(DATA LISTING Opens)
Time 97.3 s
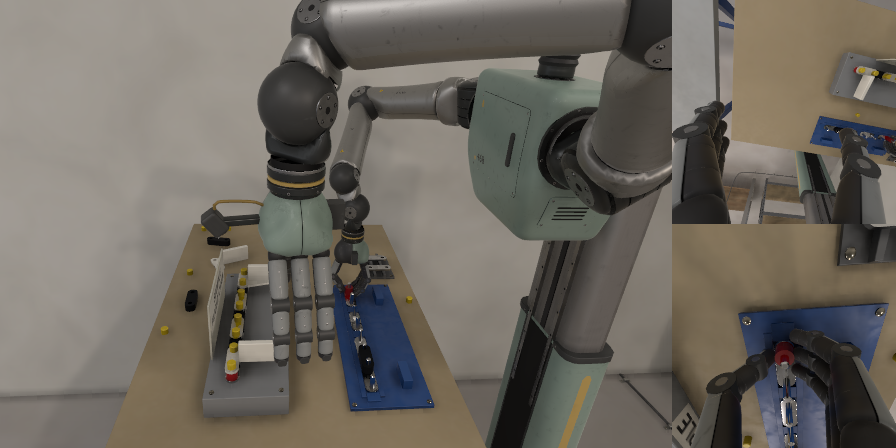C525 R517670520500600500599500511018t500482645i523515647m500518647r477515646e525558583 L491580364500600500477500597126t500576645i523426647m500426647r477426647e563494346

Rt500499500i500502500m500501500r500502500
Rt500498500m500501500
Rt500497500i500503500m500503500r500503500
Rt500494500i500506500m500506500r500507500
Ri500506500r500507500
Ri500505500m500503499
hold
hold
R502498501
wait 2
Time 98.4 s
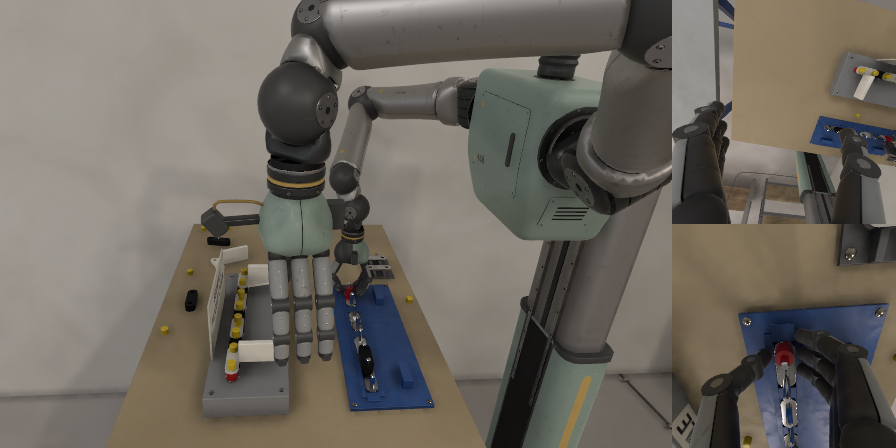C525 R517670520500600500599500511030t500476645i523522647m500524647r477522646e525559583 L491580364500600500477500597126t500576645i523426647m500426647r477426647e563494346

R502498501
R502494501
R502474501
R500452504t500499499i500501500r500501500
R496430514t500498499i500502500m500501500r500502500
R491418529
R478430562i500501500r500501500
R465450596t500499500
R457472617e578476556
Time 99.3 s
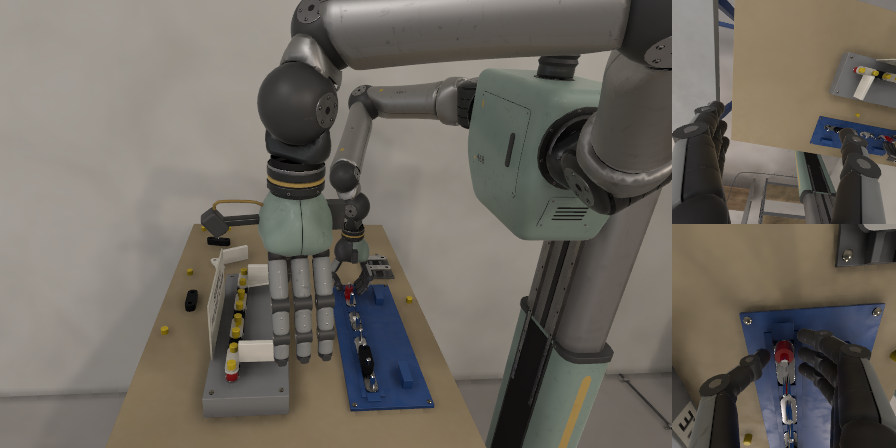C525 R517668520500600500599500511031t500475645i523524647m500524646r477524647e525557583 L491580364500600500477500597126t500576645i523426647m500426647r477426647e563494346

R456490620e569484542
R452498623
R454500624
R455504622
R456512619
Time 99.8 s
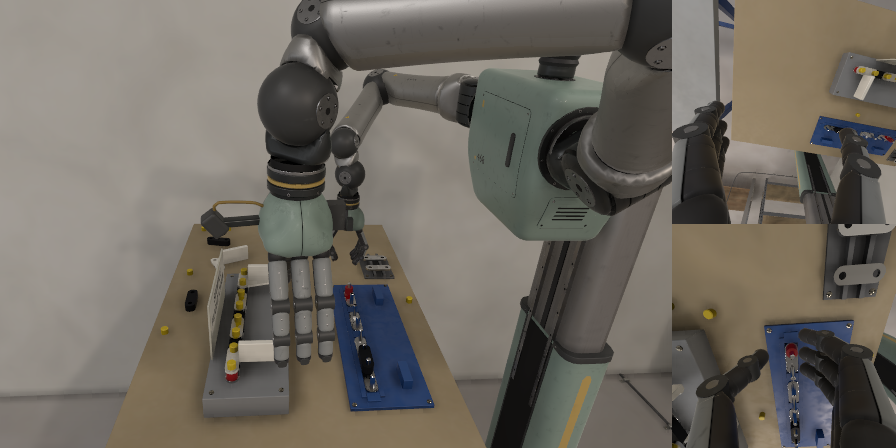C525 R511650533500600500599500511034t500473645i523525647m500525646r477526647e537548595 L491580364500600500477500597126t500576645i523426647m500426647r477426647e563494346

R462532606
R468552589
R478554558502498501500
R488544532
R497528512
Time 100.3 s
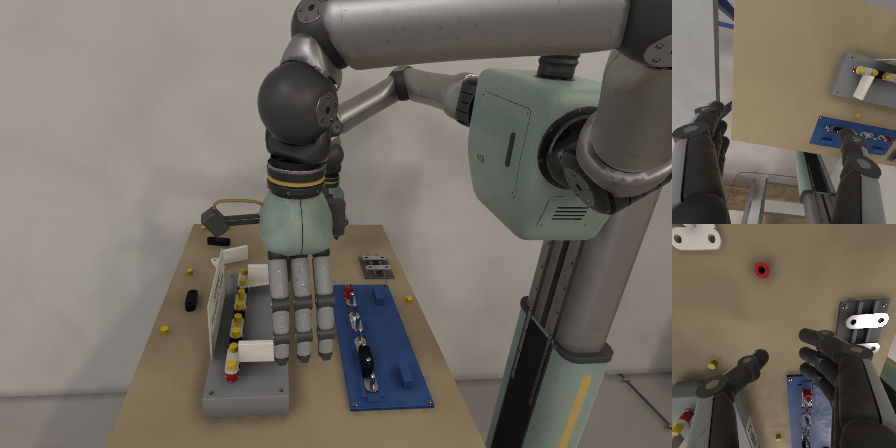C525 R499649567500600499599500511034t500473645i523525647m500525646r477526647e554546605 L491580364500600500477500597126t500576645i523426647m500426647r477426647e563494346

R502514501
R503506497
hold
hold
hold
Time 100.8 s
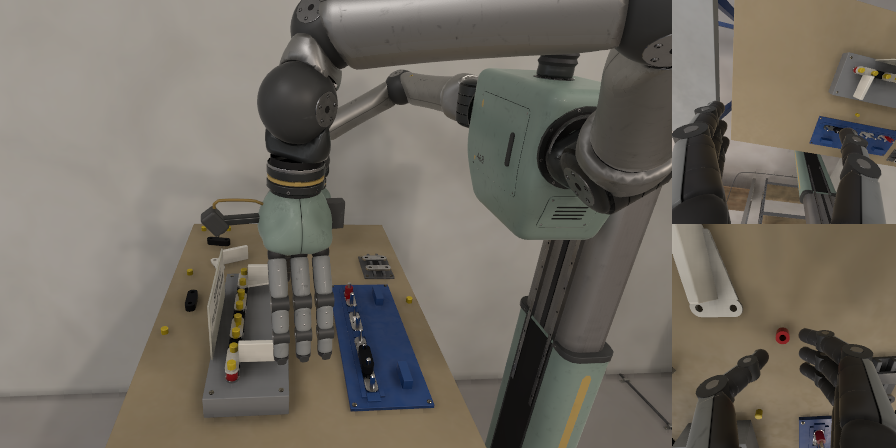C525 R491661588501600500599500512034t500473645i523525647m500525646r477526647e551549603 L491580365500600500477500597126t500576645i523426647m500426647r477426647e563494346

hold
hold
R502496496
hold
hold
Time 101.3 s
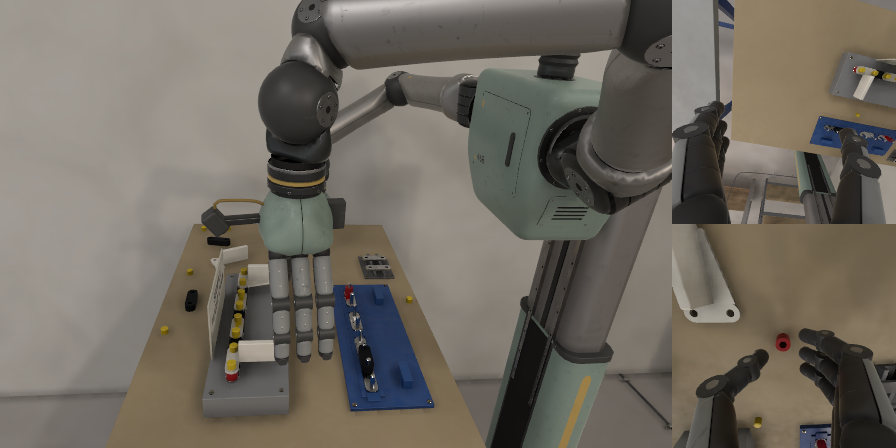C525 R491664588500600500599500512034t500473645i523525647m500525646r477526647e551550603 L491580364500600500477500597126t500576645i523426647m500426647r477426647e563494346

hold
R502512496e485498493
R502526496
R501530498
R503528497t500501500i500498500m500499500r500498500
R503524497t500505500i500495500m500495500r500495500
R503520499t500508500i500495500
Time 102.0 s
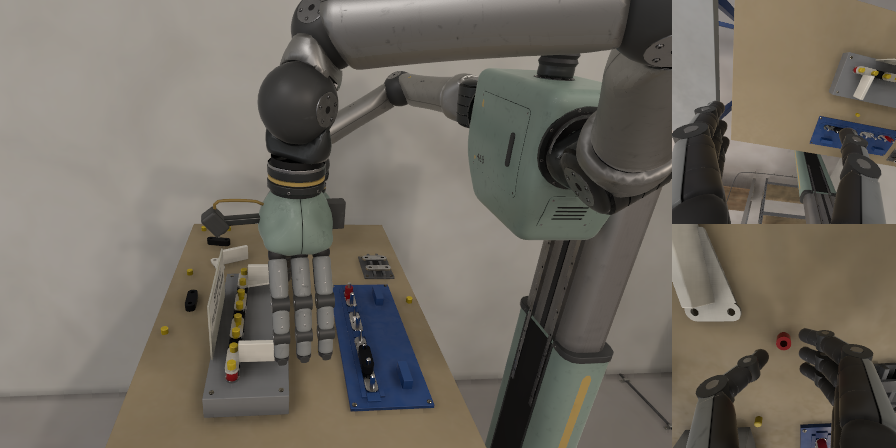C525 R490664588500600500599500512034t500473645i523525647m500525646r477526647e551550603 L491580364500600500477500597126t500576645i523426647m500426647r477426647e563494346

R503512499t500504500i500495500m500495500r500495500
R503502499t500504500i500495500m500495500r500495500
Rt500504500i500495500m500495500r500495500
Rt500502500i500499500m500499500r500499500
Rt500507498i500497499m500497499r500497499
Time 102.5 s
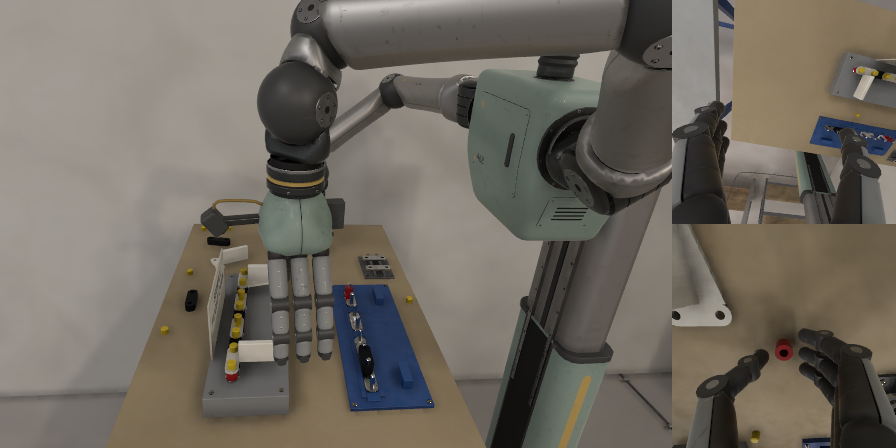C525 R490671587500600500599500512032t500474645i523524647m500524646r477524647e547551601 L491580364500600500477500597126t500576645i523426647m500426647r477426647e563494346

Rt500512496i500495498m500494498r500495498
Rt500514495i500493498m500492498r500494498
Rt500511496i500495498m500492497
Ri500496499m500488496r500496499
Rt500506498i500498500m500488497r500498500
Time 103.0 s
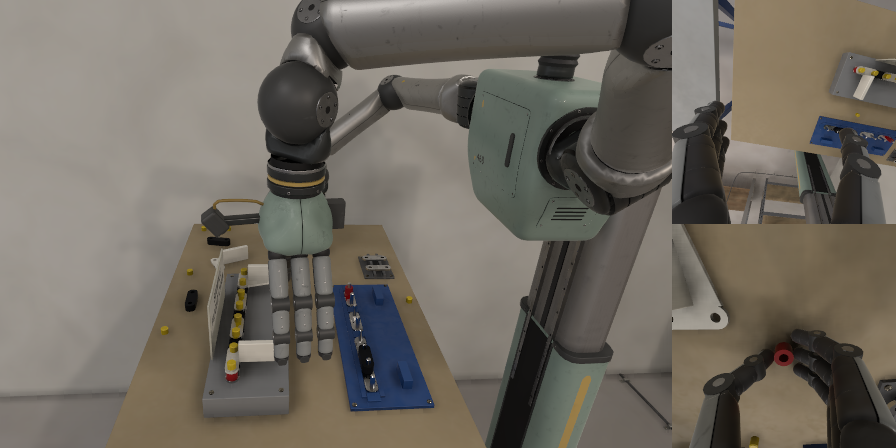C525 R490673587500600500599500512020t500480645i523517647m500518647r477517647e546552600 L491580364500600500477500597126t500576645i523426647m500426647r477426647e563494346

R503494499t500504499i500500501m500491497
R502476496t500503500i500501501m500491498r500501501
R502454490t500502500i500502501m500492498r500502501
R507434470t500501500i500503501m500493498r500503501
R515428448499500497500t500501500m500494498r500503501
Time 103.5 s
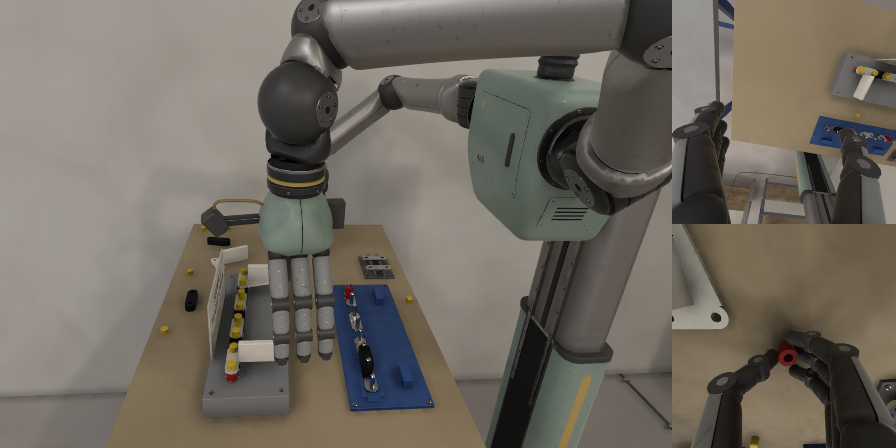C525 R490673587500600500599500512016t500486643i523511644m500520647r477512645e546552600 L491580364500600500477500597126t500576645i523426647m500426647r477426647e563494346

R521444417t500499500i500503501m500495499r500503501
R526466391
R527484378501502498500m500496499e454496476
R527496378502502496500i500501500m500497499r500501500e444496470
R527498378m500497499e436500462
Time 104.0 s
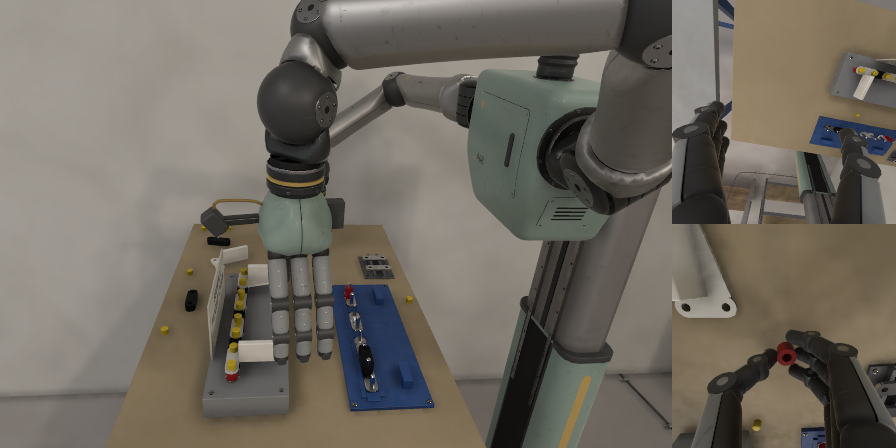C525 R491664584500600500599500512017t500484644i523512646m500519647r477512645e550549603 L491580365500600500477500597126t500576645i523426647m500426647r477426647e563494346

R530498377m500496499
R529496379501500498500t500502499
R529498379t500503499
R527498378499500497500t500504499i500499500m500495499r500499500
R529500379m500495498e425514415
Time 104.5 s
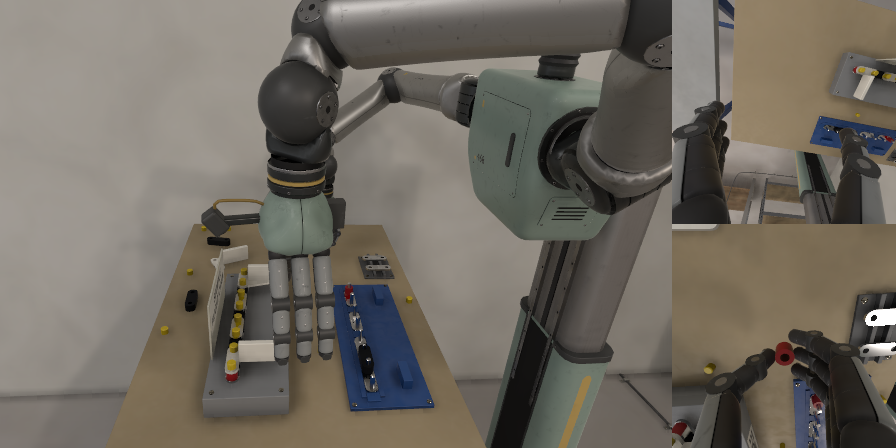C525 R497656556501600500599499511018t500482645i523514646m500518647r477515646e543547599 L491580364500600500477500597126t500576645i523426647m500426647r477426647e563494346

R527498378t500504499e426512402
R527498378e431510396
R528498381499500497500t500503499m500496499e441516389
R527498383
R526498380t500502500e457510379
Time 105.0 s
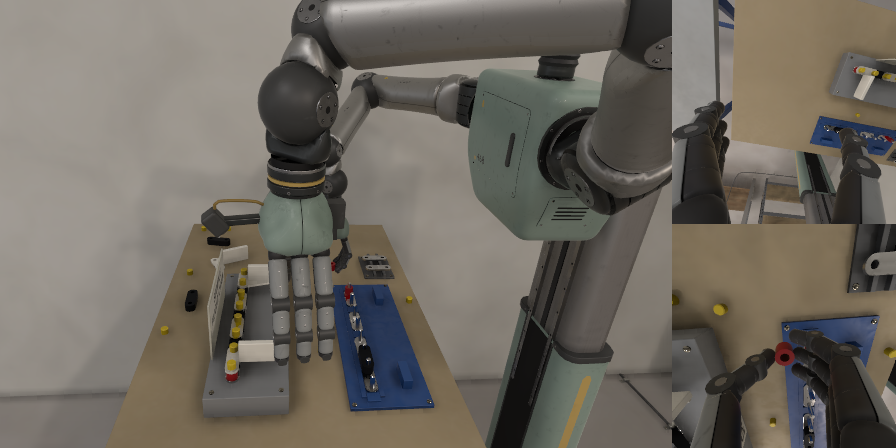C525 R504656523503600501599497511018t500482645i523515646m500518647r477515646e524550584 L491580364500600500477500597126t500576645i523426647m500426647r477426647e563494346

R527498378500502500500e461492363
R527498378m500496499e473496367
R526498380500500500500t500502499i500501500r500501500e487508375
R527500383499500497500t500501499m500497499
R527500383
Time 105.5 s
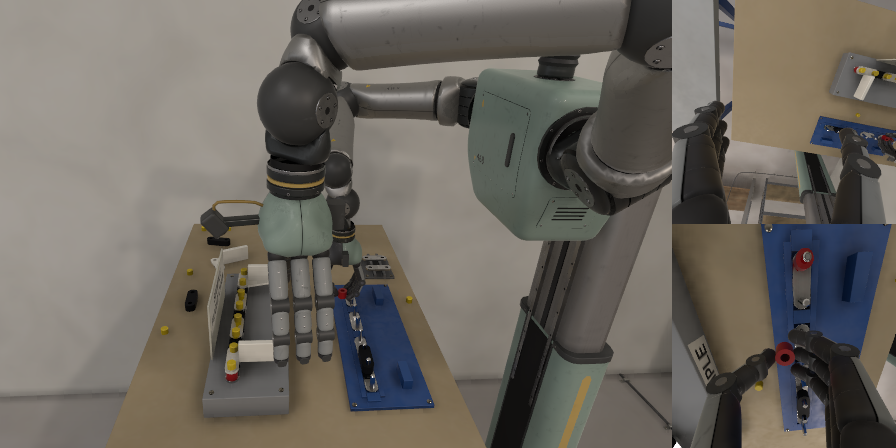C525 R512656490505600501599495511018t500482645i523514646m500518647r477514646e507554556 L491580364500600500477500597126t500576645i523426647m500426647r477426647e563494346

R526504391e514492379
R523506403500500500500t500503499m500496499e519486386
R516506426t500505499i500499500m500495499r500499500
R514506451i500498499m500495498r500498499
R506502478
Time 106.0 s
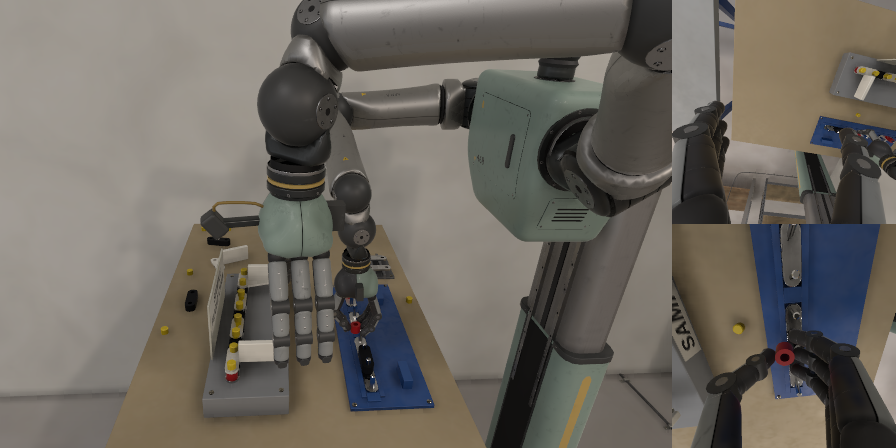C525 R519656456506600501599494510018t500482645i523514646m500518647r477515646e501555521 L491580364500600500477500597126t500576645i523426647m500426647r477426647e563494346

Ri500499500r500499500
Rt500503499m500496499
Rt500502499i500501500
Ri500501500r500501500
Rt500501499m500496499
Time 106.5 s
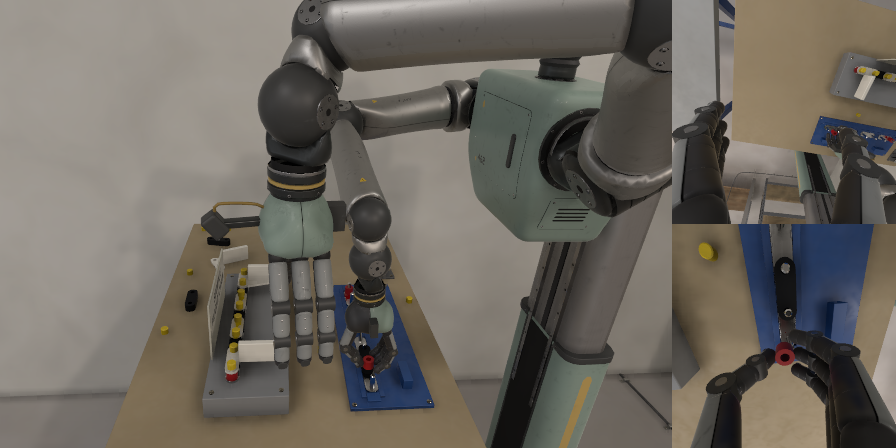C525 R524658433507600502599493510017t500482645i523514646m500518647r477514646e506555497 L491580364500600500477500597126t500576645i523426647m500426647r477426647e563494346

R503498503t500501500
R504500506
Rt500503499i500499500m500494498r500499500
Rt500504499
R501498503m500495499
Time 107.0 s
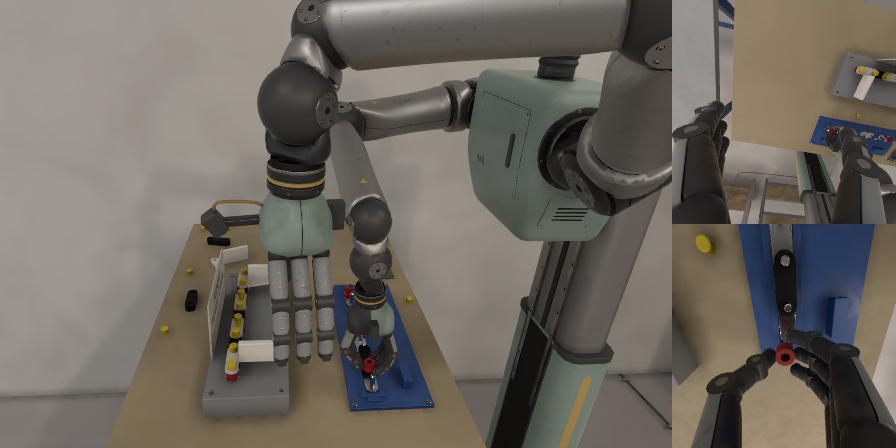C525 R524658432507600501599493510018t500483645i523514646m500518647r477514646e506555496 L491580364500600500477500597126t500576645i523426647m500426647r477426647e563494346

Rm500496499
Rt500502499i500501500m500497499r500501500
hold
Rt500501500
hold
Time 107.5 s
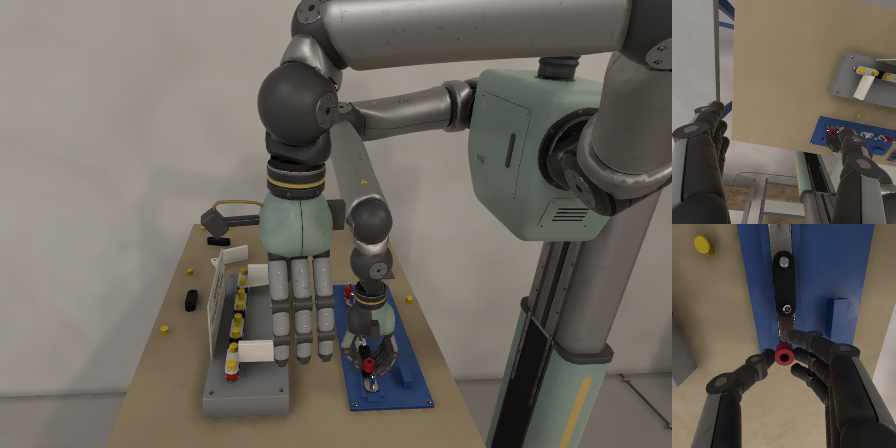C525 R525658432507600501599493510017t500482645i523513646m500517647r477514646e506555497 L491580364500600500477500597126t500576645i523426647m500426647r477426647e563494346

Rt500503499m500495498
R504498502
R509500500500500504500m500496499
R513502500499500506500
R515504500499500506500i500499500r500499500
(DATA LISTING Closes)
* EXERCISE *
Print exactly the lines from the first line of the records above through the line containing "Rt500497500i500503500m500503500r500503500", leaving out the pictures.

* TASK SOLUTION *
Time 97.3 s
C525 R517670520500600500599500511018t500482645i523515647m500518647r477515646e525558583 L491580364500600500477500597126t500576645i523426647m500426647r477426647e563494346

Rt500499500i500502500m500501500r500502500
Rt500498500m500501500
Rt500497500i500503500m500503500r500503500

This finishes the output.